KATİL SUUD VE İSRAİL REJİMLERİ MÜSLÜMAN KARDEŞLER HAREKETİ'NE NEDEN DÜŞMAN?

Suudi Arabistan Kibar al-'Ulama heyeti, bir açıklama yaparak, Müslüman Kardeşleri'i, kendi parti amaçlarını takip eden bir terör örgütü olarak ilan etti. Kibar al-'Ulama heyeti, Müslüman Kardeşleri, tefrikacılık, fitnecilik, şiddet ve terörizmi desteklemekle suçladı. 

Görüntülenme: 1608 Tarih: 19 Kasım 2020 02:33
KATİL SUUD VE İSRAİL REJİMLERİ MÜSLÜMAN KARDEŞLER HAREKETİ'NE NEDEN DÜŞMAN?

Kibar al-'Ulama heyeti neden Müslüman Kardeşleri terörist olarak niteledi?
Bu bağlamda en önemli faktör, Arabistan'ın Müslüman Kardeşleri, kendisi için bir "düşman rakip" olarak görmesidir.
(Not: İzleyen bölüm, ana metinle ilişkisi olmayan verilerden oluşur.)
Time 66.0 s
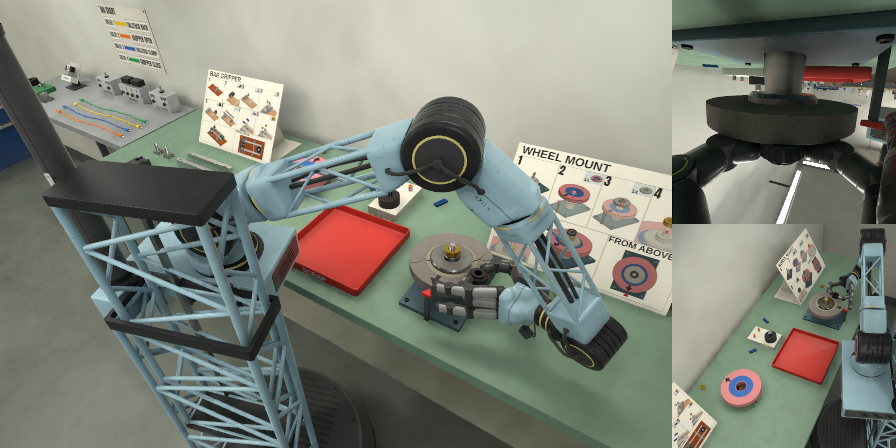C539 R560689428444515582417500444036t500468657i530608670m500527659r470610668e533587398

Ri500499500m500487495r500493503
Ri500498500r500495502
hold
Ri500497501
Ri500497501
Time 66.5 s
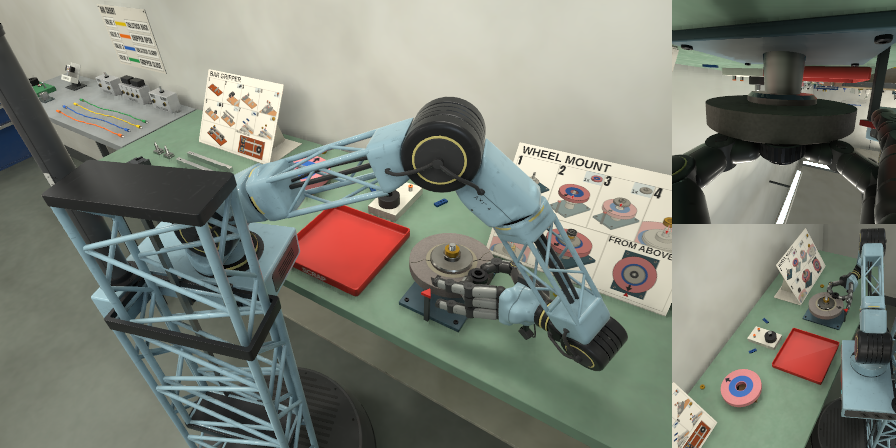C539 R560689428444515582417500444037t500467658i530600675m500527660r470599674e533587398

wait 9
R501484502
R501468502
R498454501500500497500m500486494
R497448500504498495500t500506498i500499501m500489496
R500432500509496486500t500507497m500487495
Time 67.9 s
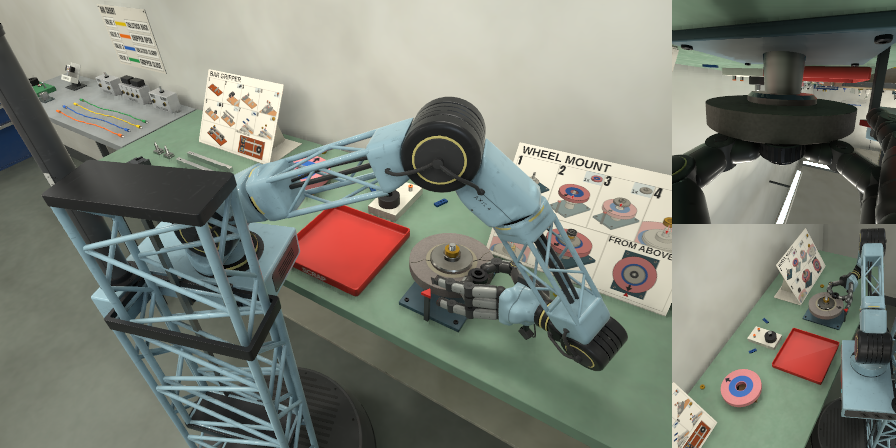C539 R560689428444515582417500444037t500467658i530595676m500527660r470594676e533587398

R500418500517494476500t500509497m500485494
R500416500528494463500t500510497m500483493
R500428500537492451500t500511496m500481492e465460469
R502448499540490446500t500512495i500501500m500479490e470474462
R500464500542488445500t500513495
Bilindiği gibi Müslüman Kardeşler, köklü ve sınırları aşan bir siyasi hareket olarak ilk olarak Mısır'da kuruldu, ancak Arap ülkelerinde kolları da faaliyette bulunmakta. Böylece, Al-i Suud, Müslüman Kardeşler'in büyümesi ve güç kazanmasından özelde Suudi Arabistan'da ve genelde Arap dünyasında korkuyor. 
Düşünce ve ideoloji sahibi bir Arap hareketi olan Müslüman Kardeşler, her daim mezhebi güç gösterisi yapan Al-i Suud tarafından ideoloji açısından bir rakip olarak görülmekte. Suudi rejimi de rakiplerle rekabet etmez, gücü yeterse onları ortadan kaldırır. Suudi rejimin başlıca rakiplerinden biri de Müslüman Kardeşler'dir. Bunun için de Al-i Suud, Müslüman Kardeşleri, yıpratıp, ortadan kaldırmaya çalışıyor.
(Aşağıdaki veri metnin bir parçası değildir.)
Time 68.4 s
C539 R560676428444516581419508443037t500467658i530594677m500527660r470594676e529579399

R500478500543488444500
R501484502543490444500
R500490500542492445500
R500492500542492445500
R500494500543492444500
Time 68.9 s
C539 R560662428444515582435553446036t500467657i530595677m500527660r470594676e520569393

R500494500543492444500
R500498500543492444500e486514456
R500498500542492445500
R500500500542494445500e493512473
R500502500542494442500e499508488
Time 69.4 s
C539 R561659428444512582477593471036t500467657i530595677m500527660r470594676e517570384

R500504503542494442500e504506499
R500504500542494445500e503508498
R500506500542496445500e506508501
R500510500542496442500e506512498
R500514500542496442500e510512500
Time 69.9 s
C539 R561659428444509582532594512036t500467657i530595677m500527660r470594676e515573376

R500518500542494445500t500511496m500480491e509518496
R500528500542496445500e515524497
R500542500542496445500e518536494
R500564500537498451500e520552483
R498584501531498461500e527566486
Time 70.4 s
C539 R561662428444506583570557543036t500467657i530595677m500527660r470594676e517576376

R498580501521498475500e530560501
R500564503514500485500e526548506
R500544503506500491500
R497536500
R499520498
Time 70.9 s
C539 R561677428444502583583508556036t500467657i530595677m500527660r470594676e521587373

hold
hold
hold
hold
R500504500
Hatırlanacağı üzere, Suudi rejim dünyada 2013 yılında Mısır'ın seçilmiş ilk Cumhurbaşkanı İhvancı Muhammed Mursi’ye yönelik askeri darbeyi destekleyen ilk ülke olarak 2014 yılında da  Müslüman Kardeşler'i terör listesine aldı. Aslında, Al-i Suud, Arap dünyasında kendi siyasi ve mezhebi konumuna karşı meydan okuyan herhangi bir siyasi veya mezhebi akımı, kendi için tehdit addediyor.
Suudi Kibar al-'Ulama heyetinin  Müslüman Kardeşler'i terör örgütü olarak ilan etmesi konusunda üzerinde durulması gereken başka bir konu Al-i Suud ile Vahhabi müftüler arasındaki bağın kanıtlanmasıdır. Bu bağlamda, Suudi müftü ve Suudi Kibar al-'Ulama heyeti Başkanı Abdulaziz Bin Abdullah Al-i Şeyh, yaptığı açıklamada, Müslüman Kardeşler'i İslam ile hiçbir ilgisi olmayan sapkın bir tarikat adlandırdı.
Bu açıklama ve Suudi Kibar al-'Ulama heyetinin  kararı, Al-i Suud'un politikaları doğrultusunda hareket eden ve her geçen gün Suudi Arabistan'ın otorite yapısında bağımsızlığı azalan sözkonusu kurul ve başkanının pratikte kraliyet sarayının müftülerinden olduğunu gösteriyor.
Diğer önemli konu da, İsrail rejiminin Suudi Kibar al-'Ulama heyetinin Müslüman Kardeşler-i terör örgütü olarak ilan etmesini desteklemesidir.
Bu bağlamda, Dünya Müslüman Alimleri Birliği Genel Sekreteri Ali Muhyiddin el-Karadaği yaptığı açıklamada, Kibar al-'Ulama heyetinin sözkonusu kararını eleştirerek, Arap ve İslam dünyasında kabul görmediğini, sırf Arapların Müslümanların topraklarını, Kudüs ve Aksa'yı gasp eden Siyonist rejimi memnun ettiğini kaydetti.
Bu girişim bir kez daha İsrail'in Arabistan ile ilişkisini ortaya koyarken ayrıca, Siyonist rejimin Riyad’ı da kendisiyle barış anlaşması imzalamaya tahrik ettiğini gösteriyor. Kuşkusuz, Suudi Arabistan'ın onayı olmasaydı, Bahreyn, BAE ve Sudan gibi Arap ülkeleri, işgal rejimi ile normalleşme anlaşmalarına imza atmazdı. Ancak Suud rejimi, İslam dünyasındaki konumu için yol açacağı sonuçlarından dolayı şimdiye kadar böyle bir anlaşmaya imza atmamıştır. Gelinen aşamada İsrail bu tür destekleriyle Al-i Suud'u dolduruşa getirmeye çalışıyor.
Unutmamak gerekir ki, Müslüman Kardeşler, yaklaşık 80 yıllık tarihi boyunca hiçbir zaman bir terör eylemi gerçekleştirmezken hatta terörizmi desteklememiştir. Ancak Suudi Arabistan, Suriye dahil bölgenin muhtelif noktalarında terör örgütlerinin başlıca destekçilerinden biri olmuştur.